Прохор проглотил накатившуюся слюну, улыбнулся виновато.

– А я все-таки, доктор, болен. Навязчивые идеи, что ли... Как это по-вашему? Черного человека сегодня видел. Вон там, возле камина, раза три.

– Чем занимались?

– Ведомости вот эти самые просматривал. Часов пять подряд.

– Ага, понятно. Закон контраста. Об этом законе еще Аристотель говорил. Если я буду пучить глаза не пять часов, а только пять минут на белую бумагу, а потом переведу взгляд на изразцы, на потолок, – обязательно черное увижу. Закон контраста. Ерунда.
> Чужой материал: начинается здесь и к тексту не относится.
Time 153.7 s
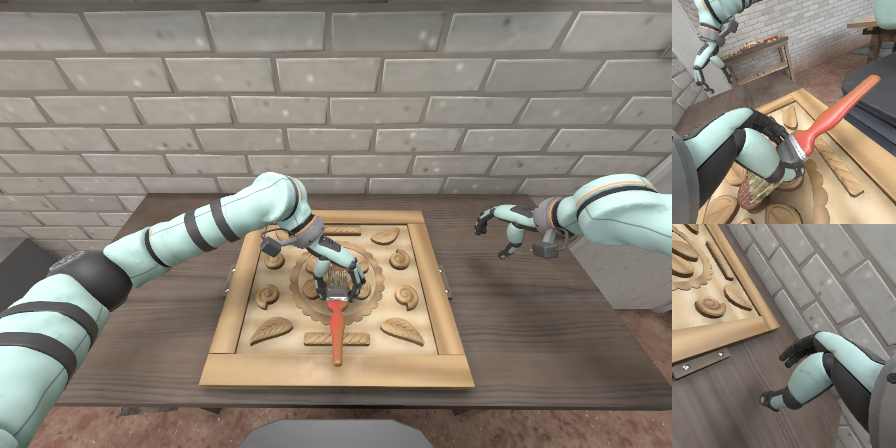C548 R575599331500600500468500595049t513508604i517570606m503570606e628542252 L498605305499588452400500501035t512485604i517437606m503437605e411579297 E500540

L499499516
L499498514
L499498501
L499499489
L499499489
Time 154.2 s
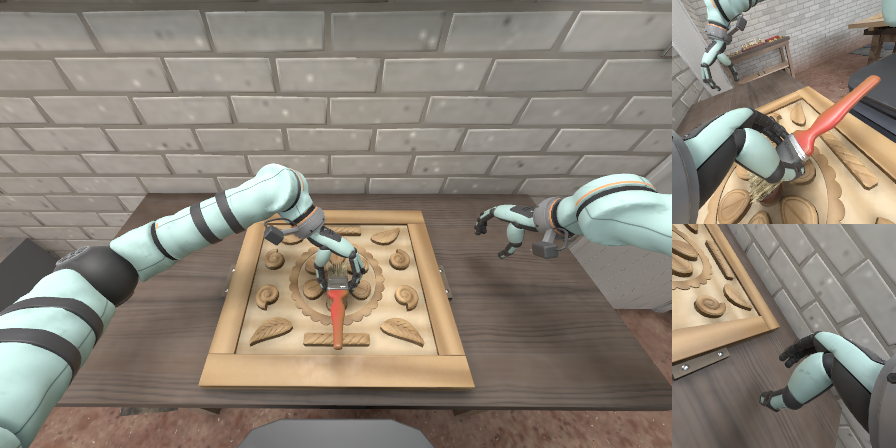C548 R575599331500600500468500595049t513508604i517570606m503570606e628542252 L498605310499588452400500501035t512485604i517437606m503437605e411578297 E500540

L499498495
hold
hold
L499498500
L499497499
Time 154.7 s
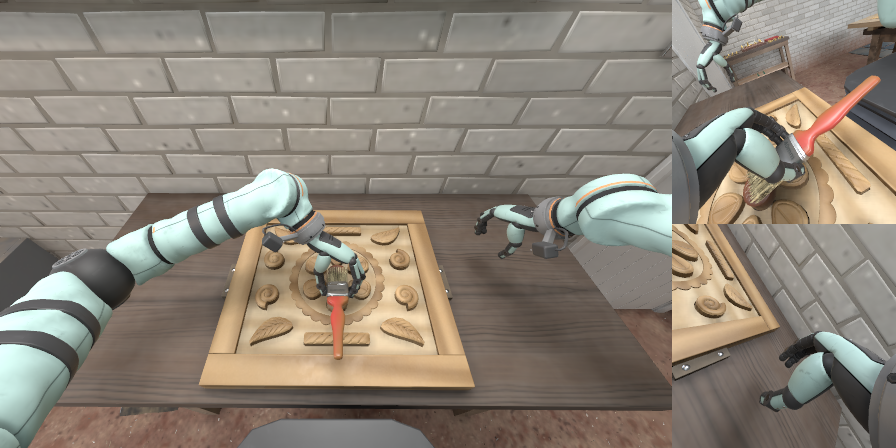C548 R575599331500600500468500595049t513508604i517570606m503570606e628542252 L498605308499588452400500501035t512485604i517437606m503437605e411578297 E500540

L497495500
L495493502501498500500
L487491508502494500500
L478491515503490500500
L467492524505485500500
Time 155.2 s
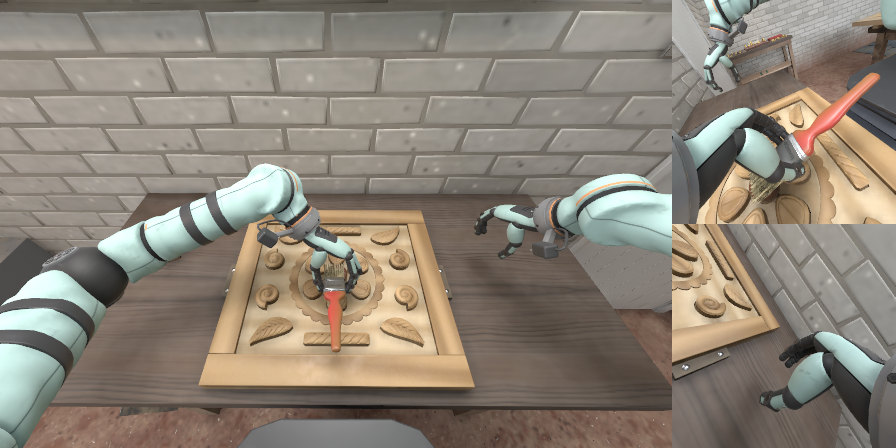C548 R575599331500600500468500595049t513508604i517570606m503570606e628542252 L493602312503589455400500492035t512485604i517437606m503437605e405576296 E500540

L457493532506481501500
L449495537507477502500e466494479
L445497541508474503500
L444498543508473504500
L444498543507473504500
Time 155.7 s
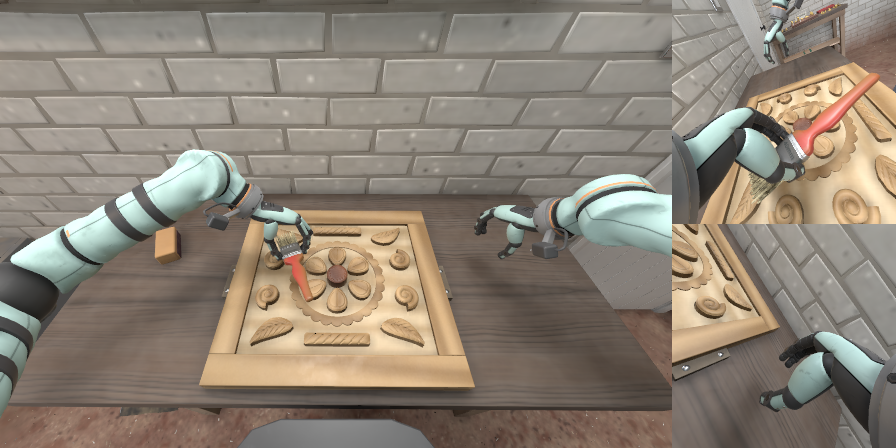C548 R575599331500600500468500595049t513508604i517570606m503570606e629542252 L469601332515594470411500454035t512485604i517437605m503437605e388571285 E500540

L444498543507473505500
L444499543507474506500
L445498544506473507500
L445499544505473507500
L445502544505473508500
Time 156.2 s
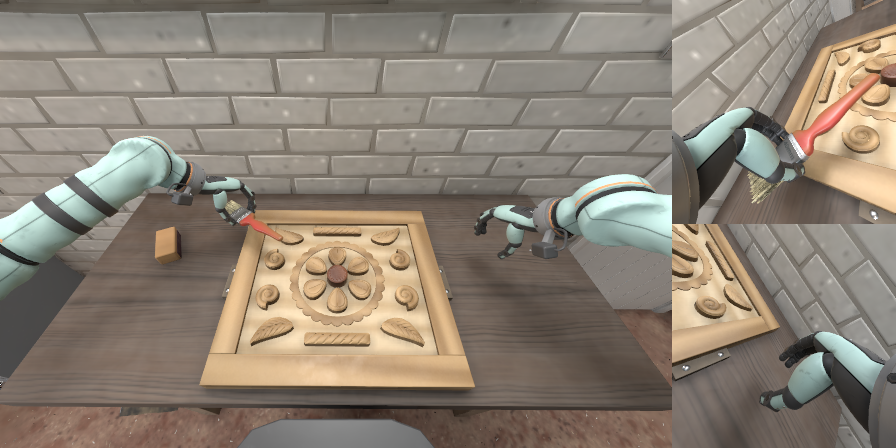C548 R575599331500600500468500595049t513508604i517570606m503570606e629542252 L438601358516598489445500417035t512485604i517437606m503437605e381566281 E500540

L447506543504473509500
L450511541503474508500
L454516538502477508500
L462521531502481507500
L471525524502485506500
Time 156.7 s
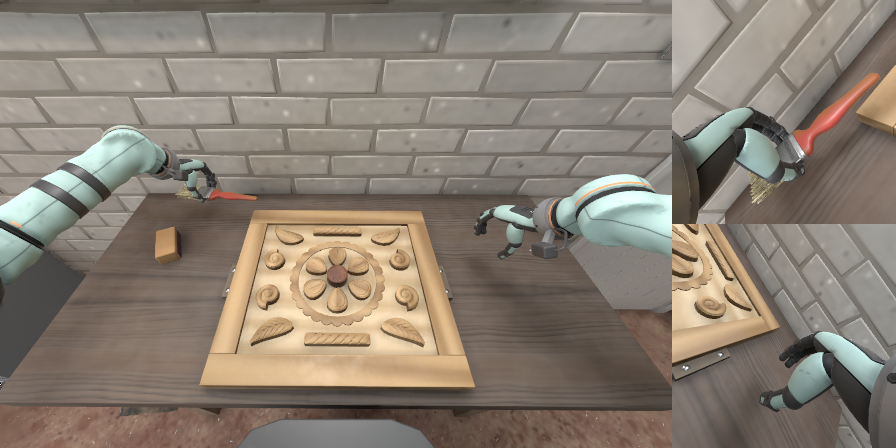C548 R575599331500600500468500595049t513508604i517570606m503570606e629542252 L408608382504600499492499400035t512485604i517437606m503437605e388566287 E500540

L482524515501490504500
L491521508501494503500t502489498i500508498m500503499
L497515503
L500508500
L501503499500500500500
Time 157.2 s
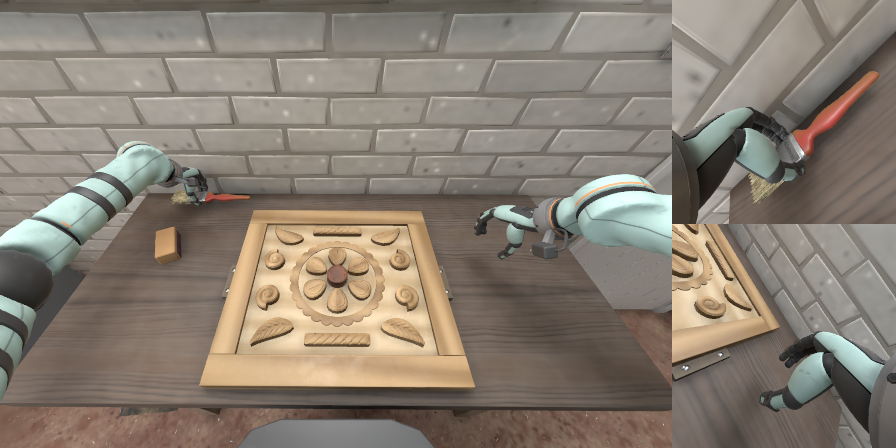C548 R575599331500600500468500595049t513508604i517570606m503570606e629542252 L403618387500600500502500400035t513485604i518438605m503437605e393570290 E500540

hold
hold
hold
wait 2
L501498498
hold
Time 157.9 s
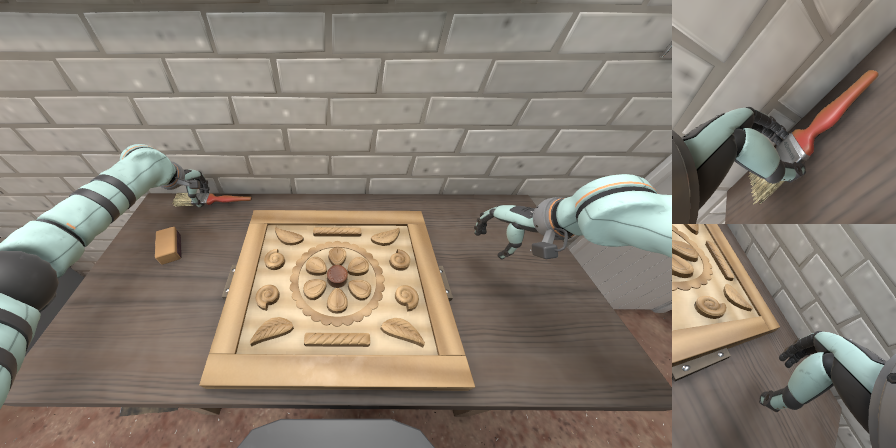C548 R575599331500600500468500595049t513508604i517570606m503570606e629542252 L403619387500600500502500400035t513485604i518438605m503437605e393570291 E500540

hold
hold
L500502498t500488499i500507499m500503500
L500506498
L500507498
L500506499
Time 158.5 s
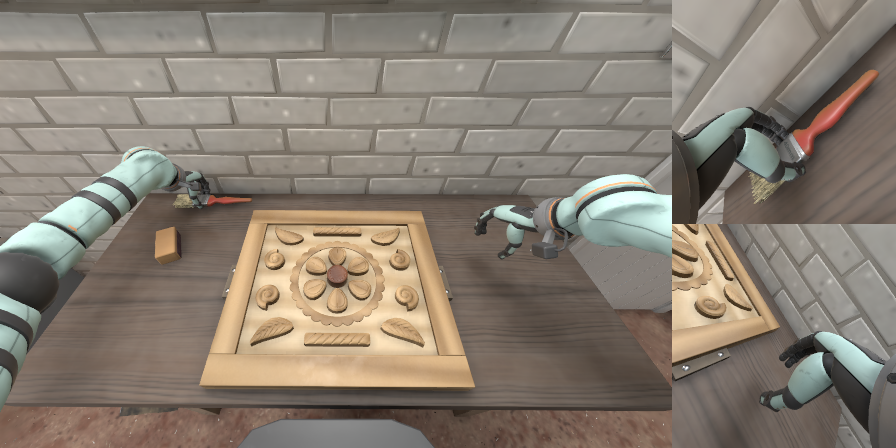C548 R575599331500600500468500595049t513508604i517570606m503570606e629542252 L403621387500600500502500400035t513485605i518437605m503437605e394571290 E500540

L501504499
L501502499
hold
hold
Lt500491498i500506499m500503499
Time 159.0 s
– Значит, коньячку хлопнуть можно? Стаканчик... – опять сглотнул слюну Прохор.

– Нет, нельзя. – Психиатр внимательно перечитывал на ведомостях резолюции Прохора Петровича. Его взгляд споткнулся, как на зарубке, на подчеркнутой синим карандашом фамилии «Юрий Клоунов». Он спросил: – Ну, а, скажем, клоуна вы не видели сегодня?

Прохор ткнул в психиатра пальцем и, радостно захохотав, крикнул:

– Видел! Ей-Богу, видел!.. Голубого... Да ведь я с ним знаком. От Чинизелли. Мы с ним в прошлом году в Питере у Палкина кутнули. Но как же вы... – Психиатр в упор, не улыбаясь, смотрел ему в глаза. Прохор смутился. Робко спросил: – Откуда вы знаете про клоуна?